Asset Seizures Hit Foreign Companies In Russia

The Kremlin is moving in on the holdings of foreignenergy companies as the war in Ukraine drags on.


Following Russia’s invasion of Ukraine, hundreds of multinational companies abruptly pulled out of the country—temporarily, they hoped. And as the war has dragged on, Russian President Vladimir Putin signaled that he’s ready to apply pressure to absentee foreign shareholders via asset nationalization.

In early July, Putin ordered the transfer of the rights to the massive Sakhalin-2 natural gas project in the country’s Far East region to a Russian entity. The Kremlin’s decree, citing “the threat of an environmental and technological emergency” due to Western sanctions, gives current investors a month to decide whether they’ll remain shareholders.

The Russian government’s concerns for the future of Sakhalin-2 aren’t altogether unreasonable. Production fell by more than three-quarters after ExxonMobil, the 30% shareholder in the neighboring Sakhalin-1 project, stopped work in March. The Kremlin is anxious to head off a similar decline at Sakhalin-2, which supplies around 4% of global liquified natural gas (LNG).

Western energy major Shell is the second-largest shareholder in the project, with a 27.5% (minus one share) stake, and is joined by Japan’s Mitsubishi and Mitsui (22.5% together). Weeks after the start of the conflict in Ukraine, Shell announced that it would exit—ideally, sell—its stakes in projects with Russian state gas giant Gazprom, including Sakhalin-2. The project was first launched in the mid-1990s. Gazprom joined in 2006 when it paid $7.45 billion to the other shareholders for a 50%+1 share stake.

The two Japanese shareholders are likely to opt into the Kremlin’s deal, largely because Japan—though it has supported sanctions on Russia—can ill afford to risk potentially losing access to Russian LNG, which accounts for around 10% of its total gas imports.

Shell has already written down half of the $3 billion book value at which it held Sakhalin-2, and the project accounts for just a bit more than a rounding error for the company’s earnings.
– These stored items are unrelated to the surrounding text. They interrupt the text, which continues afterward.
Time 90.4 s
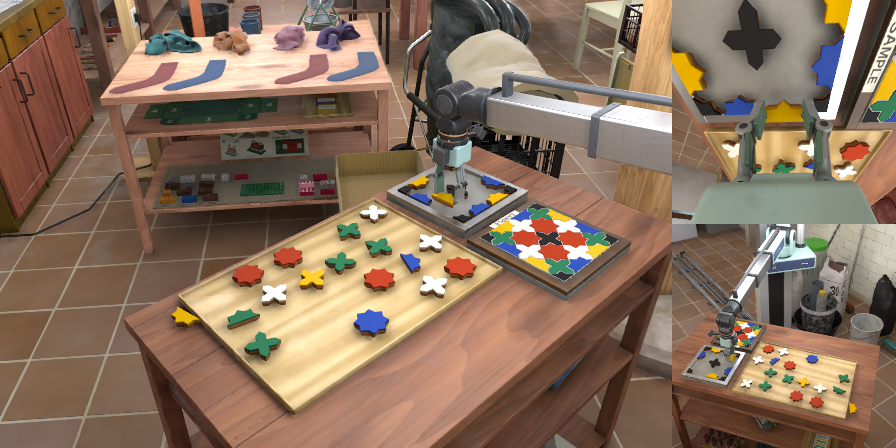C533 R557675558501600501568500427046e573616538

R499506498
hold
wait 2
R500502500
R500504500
More concerning is whether the Kremlin’s assertiveness is a one-off, or whether it’s the first in a series of thinly veiled efforts to expropriate the assets of foreign investors. France’s TotalEnergies, which has sunk huge sums into Russian gas production, and BP—the owner of a 20% stake of state-owned Rosneft, the country’s biggest oil producer—are watching closely.